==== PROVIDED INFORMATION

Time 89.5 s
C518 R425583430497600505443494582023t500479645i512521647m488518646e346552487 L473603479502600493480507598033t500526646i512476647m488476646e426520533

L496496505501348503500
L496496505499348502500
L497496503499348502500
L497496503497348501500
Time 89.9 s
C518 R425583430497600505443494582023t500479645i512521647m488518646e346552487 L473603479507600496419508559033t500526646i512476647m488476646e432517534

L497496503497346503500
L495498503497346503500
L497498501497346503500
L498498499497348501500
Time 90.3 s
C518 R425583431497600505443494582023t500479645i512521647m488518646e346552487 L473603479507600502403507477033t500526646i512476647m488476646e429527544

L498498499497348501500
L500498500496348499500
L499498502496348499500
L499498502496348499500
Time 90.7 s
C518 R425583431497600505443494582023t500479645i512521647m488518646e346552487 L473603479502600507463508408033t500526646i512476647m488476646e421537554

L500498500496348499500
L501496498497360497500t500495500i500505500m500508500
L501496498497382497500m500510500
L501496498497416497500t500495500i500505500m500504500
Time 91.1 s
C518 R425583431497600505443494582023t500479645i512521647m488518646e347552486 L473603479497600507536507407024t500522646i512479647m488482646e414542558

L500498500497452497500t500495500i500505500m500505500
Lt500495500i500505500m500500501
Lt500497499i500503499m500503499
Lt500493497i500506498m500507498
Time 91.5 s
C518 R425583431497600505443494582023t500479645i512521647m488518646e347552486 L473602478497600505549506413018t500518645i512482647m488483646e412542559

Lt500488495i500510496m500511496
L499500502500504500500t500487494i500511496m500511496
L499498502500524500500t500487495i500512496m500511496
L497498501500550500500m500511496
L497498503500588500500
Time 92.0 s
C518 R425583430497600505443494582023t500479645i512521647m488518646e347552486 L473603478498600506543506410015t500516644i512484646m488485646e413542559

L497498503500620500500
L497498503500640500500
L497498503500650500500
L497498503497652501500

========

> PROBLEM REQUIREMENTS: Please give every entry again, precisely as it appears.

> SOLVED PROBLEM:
Time 89.5 s
C518 R425583430497600505443494582023t500479645i512521647m488518646e346552487 L473603479502600493480507598033t500526646i512476647m488476646e426520533

L496496505501348503500
L496496505499348502500
L497496503499348502500
L497496503497348501500
Time 89.9 s
C518 R425583430497600505443494582023t500479645i512521647m488518646e346552487 L473603479507600496419508559033t500526646i512476647m488476646e432517534

L497496503497346503500
L495498503497346503500
L497498501497346503500
L498498499497348501500
Time 90.3 s
C518 R425583431497600505443494582023t500479645i512521647m488518646e346552487 L473603479507600502403507477033t500526646i512476647m488476646e429527544

L498498499497348501500
L500498500496348499500
L499498502496348499500
L499498502496348499500
Time 90.7 s
C518 R425583431497600505443494582023t500479645i512521647m488518646e346552487 L473603479502600507463508408033t500526646i512476647m488476646e421537554

L500498500496348499500
L501496498497360497500t500495500i500505500m500508500
L501496498497382497500m500510500
L501496498497416497500t500495500i500505500m500504500
Time 91.1 s
C518 R425583431497600505443494582023t500479645i512521647m488518646e347552486 L473603479497600507536507407024t500522646i512479647m488482646e414542558

L500498500497452497500t500495500i500505500m500505500
Lt500495500i500505500m500500501
Lt500497499i500503499m500503499
Lt500493497i500506498m500507498
Time 91.5 s
C518 R425583431497600505443494582023t500479645i512521647m488518646e347552486 L473602478497600505549506413018t500518645i512482647m488483646e412542559

Lt500488495i500510496m500511496
L499500502500504500500t500487494i500511496m500511496
L499498502500524500500t500487495i500512496m500511496
L497498501500550500500m500511496
L497498503500588500500
Time 92.0 s
C518 R425583430497600505443494582023t500479645i512521647m488518646e347552486 L473603478498600506543506410015t500516644i512484646m488485646e413542559

L497498503500620500500
L497498503500640500500
L497498503500650500500
L497498503497652501500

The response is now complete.